16人が本棚に入れています
本棚に追加
生還
やかましいせいか隣のベビーベッドで寝てたミヤビがぐずる。
俺はどれくらいの間、生死の境で魔王にヤられていたのだろう。
ミヤビの方へ向いたカスミに代わり、今度はリョウが枕元にやって来た。
「ワタルくんからギルドの事を聞いて心配したよう」
そうだ…俺はグラカンドを拉致した男に刺されたんだ。
「男は…犯人はどうなった…?」
俺の疑問にリョウは泣きそうな顔になる。
「あれから直ぐに捕まって…今はお城の地下牢の中だよ」
それを聞き、城へ向かおうと起き上がろうとした俺の身体に激痛が走った。
「ダメだよー、タモツ。どこ行くつもりなのさ?」
「アベの城主の所だ。
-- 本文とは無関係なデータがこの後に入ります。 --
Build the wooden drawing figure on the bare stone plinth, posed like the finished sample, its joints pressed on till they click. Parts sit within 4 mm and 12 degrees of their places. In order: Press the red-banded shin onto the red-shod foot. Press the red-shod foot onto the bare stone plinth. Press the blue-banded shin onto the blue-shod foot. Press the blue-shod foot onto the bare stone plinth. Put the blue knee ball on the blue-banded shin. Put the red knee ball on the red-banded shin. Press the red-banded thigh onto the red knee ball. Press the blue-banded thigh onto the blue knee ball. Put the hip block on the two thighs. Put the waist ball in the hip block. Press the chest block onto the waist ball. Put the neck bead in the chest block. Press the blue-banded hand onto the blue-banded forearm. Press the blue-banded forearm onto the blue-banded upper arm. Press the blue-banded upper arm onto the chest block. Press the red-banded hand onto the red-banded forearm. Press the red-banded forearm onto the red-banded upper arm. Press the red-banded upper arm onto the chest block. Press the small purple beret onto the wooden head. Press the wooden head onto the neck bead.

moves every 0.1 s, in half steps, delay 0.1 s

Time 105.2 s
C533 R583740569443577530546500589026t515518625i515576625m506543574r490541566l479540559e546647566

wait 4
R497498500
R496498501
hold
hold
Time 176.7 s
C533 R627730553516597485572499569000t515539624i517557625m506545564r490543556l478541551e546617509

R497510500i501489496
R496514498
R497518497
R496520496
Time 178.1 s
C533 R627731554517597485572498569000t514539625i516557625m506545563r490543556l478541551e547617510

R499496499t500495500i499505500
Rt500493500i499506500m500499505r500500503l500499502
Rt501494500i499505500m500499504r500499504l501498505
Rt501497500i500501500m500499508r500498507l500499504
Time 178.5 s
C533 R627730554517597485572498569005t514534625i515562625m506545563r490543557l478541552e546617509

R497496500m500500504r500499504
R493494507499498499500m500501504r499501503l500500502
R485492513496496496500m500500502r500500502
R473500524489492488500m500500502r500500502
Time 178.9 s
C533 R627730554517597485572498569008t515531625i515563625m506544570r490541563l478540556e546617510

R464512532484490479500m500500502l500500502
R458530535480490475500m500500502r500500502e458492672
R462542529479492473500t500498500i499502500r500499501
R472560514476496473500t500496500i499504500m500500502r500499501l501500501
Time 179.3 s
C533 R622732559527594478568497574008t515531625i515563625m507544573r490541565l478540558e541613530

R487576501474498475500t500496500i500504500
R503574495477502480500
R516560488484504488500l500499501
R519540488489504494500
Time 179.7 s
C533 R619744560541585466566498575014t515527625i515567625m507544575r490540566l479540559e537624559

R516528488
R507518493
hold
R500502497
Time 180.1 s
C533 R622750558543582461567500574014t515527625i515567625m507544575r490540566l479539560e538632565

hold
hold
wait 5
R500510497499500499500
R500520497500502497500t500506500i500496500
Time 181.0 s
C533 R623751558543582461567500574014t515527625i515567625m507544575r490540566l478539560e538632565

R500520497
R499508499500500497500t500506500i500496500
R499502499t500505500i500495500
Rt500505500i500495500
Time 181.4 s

キースの件といい、グラカンドを拉致した男の件といい、直訴したい事は幾らでもある」
「キース?」
キョトンとしたリョウに俺は凄んだ。
「リョウ、俺に回復魔法を掛けろ。今すぐにでも動けるように」
その時、グラカンドが元気良く、寝室に入ってくる。
「リョウお兄ちゃん、日曜学校始まるよ!…って勇者様、目が覚めたんだ?!やったあ!」
どうやら、少なくとも一週間は寝てたらしい。
「タモツ、今は待ってて。日曜学校が終わったら回復魔法を掛けに来るから」
リョウは助かったと言わんばかりにグラカンドと出て行く。
最初のコメントを投稿しよう!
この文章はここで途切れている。